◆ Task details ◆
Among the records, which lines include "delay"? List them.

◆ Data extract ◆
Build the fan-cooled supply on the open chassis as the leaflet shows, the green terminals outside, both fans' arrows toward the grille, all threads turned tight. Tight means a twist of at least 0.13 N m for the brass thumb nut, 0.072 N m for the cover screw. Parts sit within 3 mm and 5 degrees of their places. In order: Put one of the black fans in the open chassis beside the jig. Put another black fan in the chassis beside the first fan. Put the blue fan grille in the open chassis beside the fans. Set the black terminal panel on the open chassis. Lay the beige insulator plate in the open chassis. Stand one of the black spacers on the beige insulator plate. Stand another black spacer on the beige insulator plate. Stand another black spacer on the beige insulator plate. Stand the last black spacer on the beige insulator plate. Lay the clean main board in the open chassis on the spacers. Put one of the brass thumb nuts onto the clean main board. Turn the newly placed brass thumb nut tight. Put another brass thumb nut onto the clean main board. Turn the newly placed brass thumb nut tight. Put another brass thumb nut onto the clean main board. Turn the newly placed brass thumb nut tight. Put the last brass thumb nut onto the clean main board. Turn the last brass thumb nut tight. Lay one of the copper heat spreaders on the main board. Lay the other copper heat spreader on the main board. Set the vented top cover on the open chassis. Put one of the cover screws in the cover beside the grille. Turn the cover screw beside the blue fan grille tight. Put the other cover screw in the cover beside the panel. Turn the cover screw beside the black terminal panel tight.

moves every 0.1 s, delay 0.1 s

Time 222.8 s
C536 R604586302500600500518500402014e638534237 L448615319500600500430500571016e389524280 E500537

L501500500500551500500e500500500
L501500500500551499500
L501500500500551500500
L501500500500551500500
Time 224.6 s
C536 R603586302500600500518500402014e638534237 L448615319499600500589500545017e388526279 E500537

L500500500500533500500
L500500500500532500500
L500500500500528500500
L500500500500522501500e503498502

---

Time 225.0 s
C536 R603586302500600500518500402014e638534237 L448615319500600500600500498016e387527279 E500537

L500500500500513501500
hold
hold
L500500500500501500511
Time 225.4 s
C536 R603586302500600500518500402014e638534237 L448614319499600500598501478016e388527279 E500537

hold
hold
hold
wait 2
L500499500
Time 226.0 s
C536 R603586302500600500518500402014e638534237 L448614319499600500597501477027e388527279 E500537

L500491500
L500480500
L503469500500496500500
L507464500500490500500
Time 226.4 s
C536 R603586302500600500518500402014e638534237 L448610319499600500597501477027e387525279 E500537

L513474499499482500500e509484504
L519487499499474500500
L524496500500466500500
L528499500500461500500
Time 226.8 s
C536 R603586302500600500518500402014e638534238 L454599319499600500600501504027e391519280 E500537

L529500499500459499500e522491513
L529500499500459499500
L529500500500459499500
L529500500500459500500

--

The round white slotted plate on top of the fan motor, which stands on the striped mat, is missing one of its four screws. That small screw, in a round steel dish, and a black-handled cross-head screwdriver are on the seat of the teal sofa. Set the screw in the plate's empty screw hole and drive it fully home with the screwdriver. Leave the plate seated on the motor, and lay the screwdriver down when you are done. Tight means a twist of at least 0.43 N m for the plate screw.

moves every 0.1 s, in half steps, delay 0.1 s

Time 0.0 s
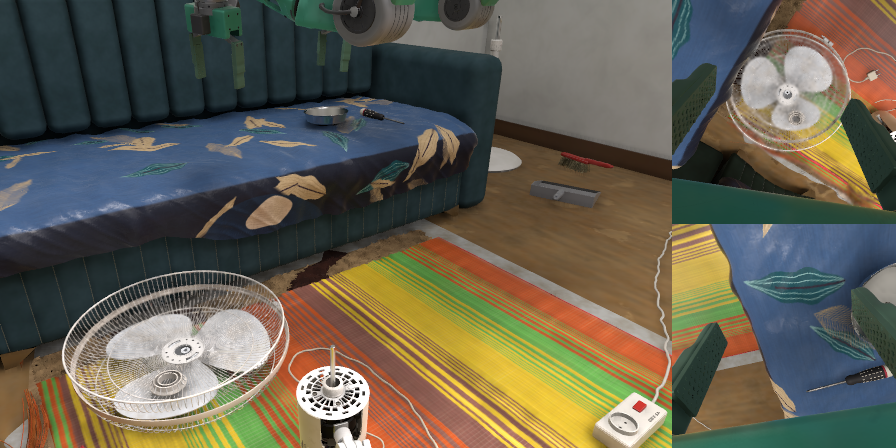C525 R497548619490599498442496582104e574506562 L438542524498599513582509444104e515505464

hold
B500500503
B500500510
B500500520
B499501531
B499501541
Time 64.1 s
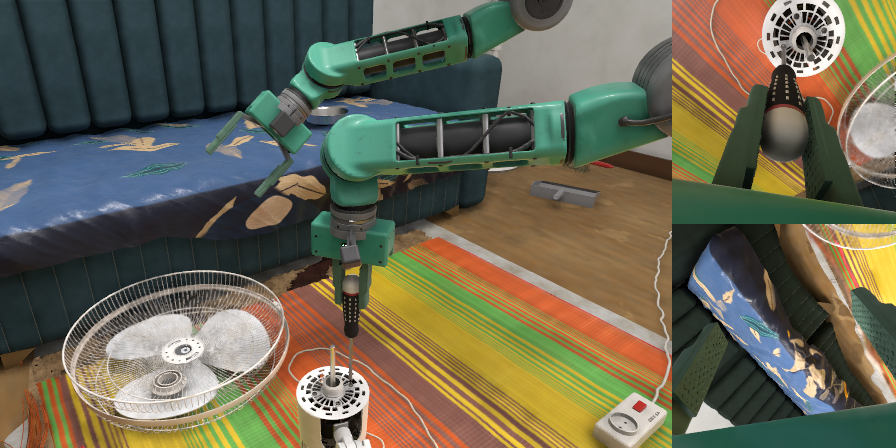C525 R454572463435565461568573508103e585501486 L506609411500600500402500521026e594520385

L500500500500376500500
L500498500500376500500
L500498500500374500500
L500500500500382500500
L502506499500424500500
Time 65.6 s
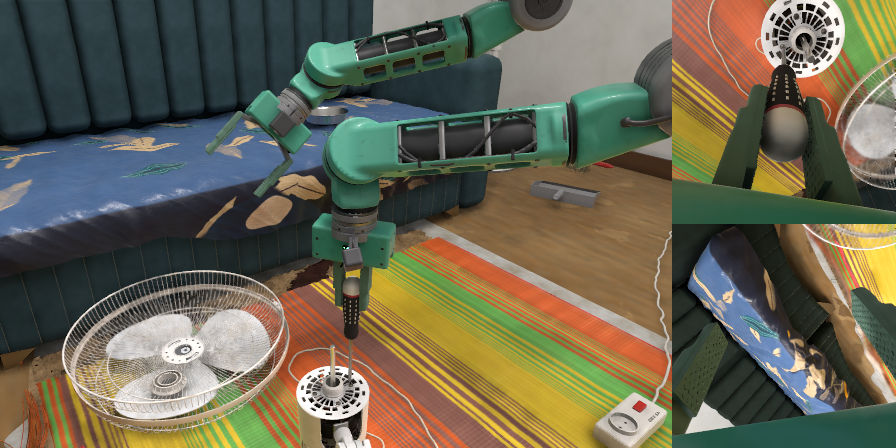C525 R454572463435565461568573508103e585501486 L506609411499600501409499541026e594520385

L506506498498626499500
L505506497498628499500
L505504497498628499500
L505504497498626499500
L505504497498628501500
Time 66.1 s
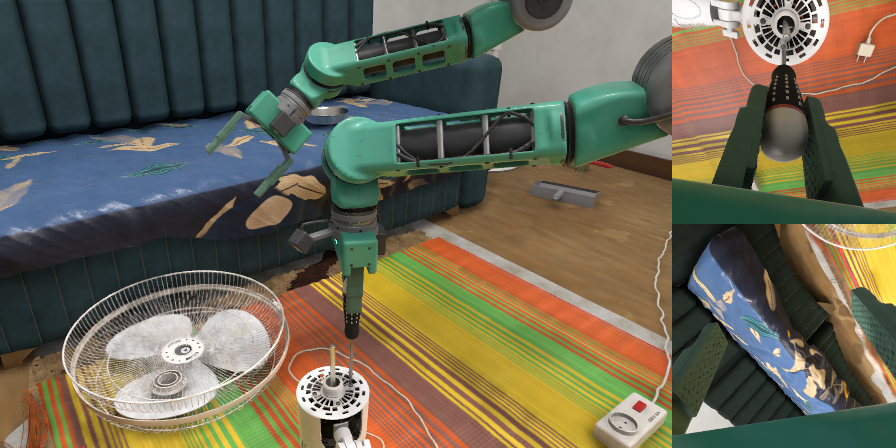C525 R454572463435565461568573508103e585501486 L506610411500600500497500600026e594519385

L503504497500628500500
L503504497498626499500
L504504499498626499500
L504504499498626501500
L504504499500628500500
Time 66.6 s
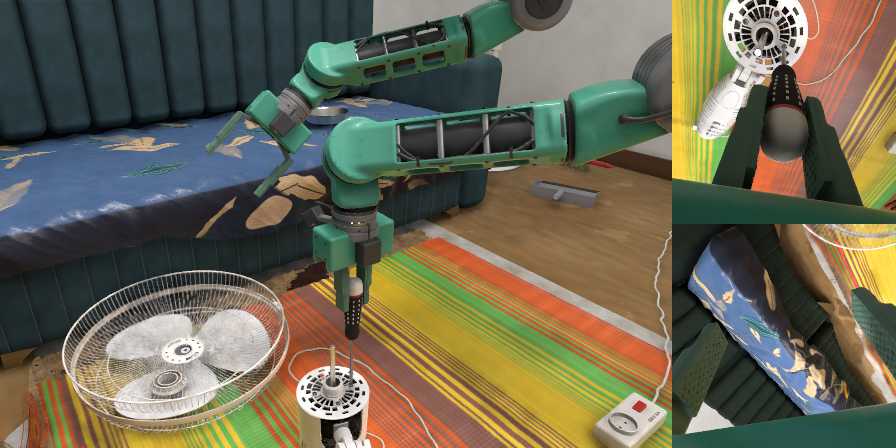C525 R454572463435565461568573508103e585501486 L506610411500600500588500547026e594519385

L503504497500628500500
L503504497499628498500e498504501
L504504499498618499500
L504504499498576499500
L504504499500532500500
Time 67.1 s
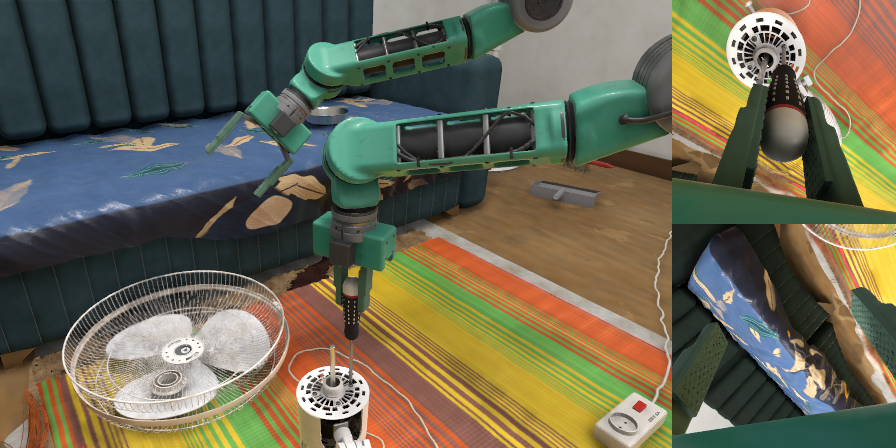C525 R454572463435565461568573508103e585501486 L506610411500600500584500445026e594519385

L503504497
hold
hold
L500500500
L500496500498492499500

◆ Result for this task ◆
moves every 0.1 s, delay 0.1 s
moves every 0.1 s, in half steps, delay 0.1 s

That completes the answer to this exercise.